AI Translation· azure_openai

Chapter 1 General Principles

Article 1

To adapt to the strategic development needs of Meisheng Cultural Creative Co., Ltd. (hereinafter referred to as "the Company"), enhance the Company's core competitiveness, determine the Company's development plan, improve investment decision-making procedures, increase the effectiveness and quality of major investment decisions, and perfect the Company's corporate governance structure, the Company establishes the Strategic and Development Committee and formulates these rules in accordance with the Company Law of the People's Republic of China, the Code of Corporate Governance for Listed Companies, the Articles of Association, and other relevant regulations.

Article 2

The Strategic and Development Committee is a specialized working body established by the Board of Directors, primarily responsible for researching and reviewing the Company's operational objectives and long-term development strategies, business and institutional development plans, major investment financing proposals, and other significant matters affecting the Company's development. Under the authorization of the Board of Directors, it supervises and inspects the execution of annual operational plans and investment proposals, and makes recommendations to the Board of Directors.
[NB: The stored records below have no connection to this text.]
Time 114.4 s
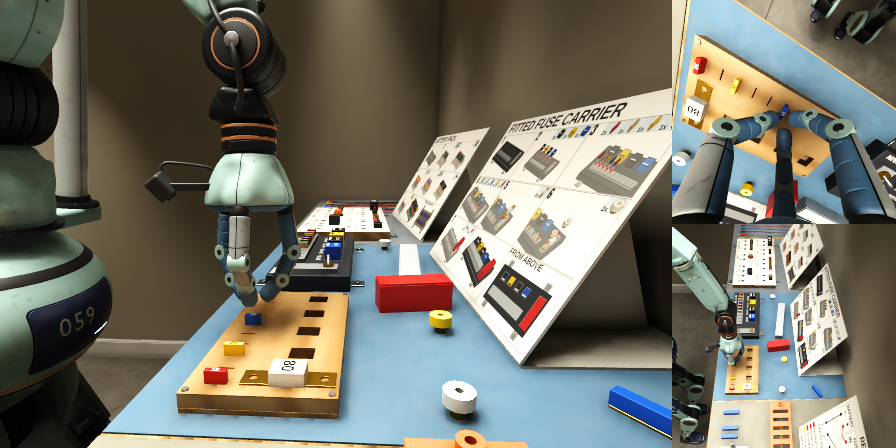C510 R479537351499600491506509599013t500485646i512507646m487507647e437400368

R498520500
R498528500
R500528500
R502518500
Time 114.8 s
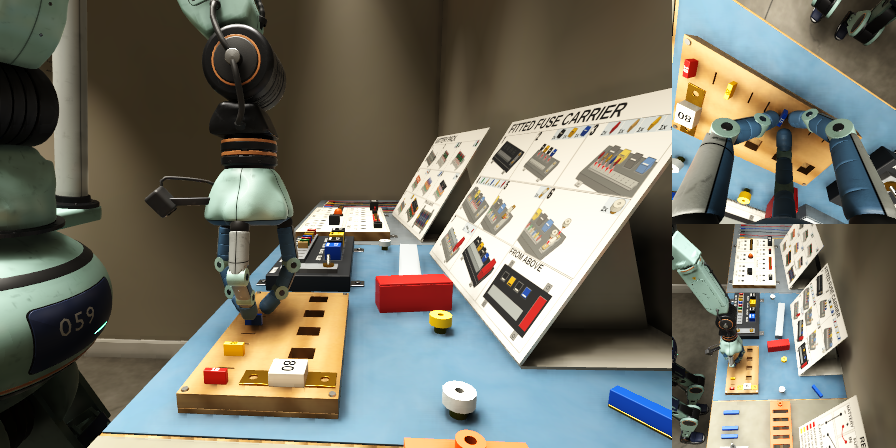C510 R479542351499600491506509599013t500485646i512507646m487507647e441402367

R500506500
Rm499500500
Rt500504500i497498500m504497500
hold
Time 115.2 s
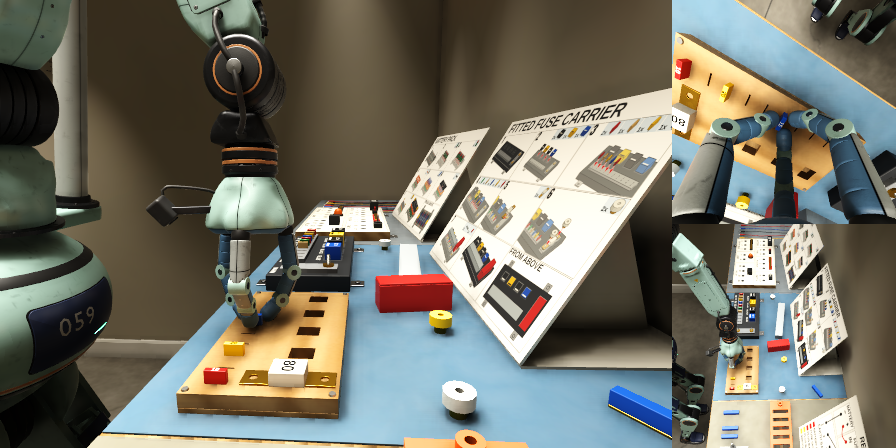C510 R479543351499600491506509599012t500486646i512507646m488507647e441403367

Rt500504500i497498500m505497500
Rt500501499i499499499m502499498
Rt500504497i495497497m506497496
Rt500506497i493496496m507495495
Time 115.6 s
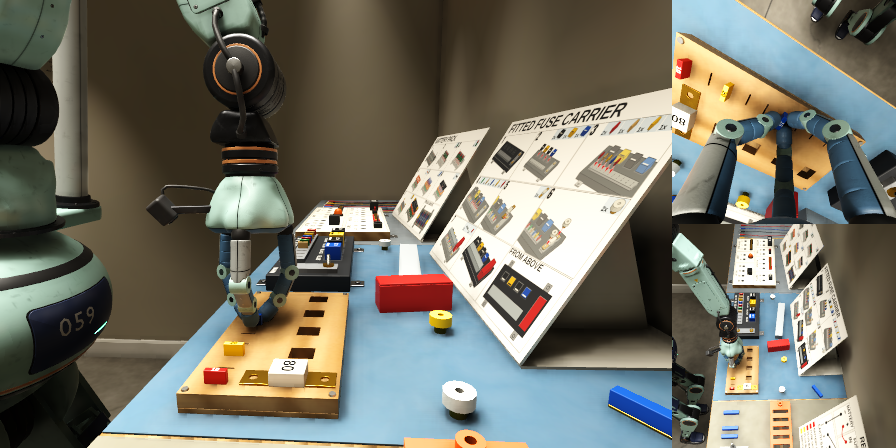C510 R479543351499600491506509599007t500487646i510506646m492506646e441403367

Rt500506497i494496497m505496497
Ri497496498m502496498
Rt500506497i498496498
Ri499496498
Chapter 2 Composition and Personnel

Article 3

The Strategic and Development Committee shall consist of no less than three directors. Committee members are nominated by the chairman, more than half of the independent directors, or one-third of all directors, and elected by the Board of Directors.

Article 4

The Strategic and Development Committee shall have one chairperson responsible for presiding over the committee's work. The chairperson is nominated by the chairman and elected from among the committee members, with the appointment reported to the Board of Directors. The main responsibilities and powers of the chairperson include:

  1. Presiding over committee meetings and issuing meeting resolutions;
  2. Proposing the convening of temporary meetings;
  3. Leading the committee to ensure effective operation and fulfillment of responsibilities;
  4. Ensuring clear conclusions on each agenda item discussed by the committee, including approval, rejection, or further discussion;
  5. Determining the agenda for each committee meeting;
  6. Ensuring all committee members are informed about the matters discussed and receive complete and reliable information;
  7. Other powers stipulated in these rules.

Article 5

The term of committee members shall be consistent with their term as directors. If a member ceases to be a director, they will also cease to be a committee member. The Board of Directors shall supplement the number of committee members according to Articles 3 and 4, with the term of new members ending concurrently with that of the other committee members.

Article 6

The main responsibilities and powers of committee members include:

  1. Attending committee meetings on time, expressing opinions on discussion items, and exercising voting rights;
  2. Proposing agenda items for committee meetings;
  3. Attending or observing relevant Company meetings and conducting research to obtain necessary reports, documents, and information;
  4. Fully understanding the committee's responsibilities and their own duties as committee members, familiarizing themselves with the Company's operational management status, business activities, and development conditions to ensure they fulfill their responsibilities;
  5. Ensuring sufficient time and energy to perform their duties;
  6. Other powers stipulated in these rules.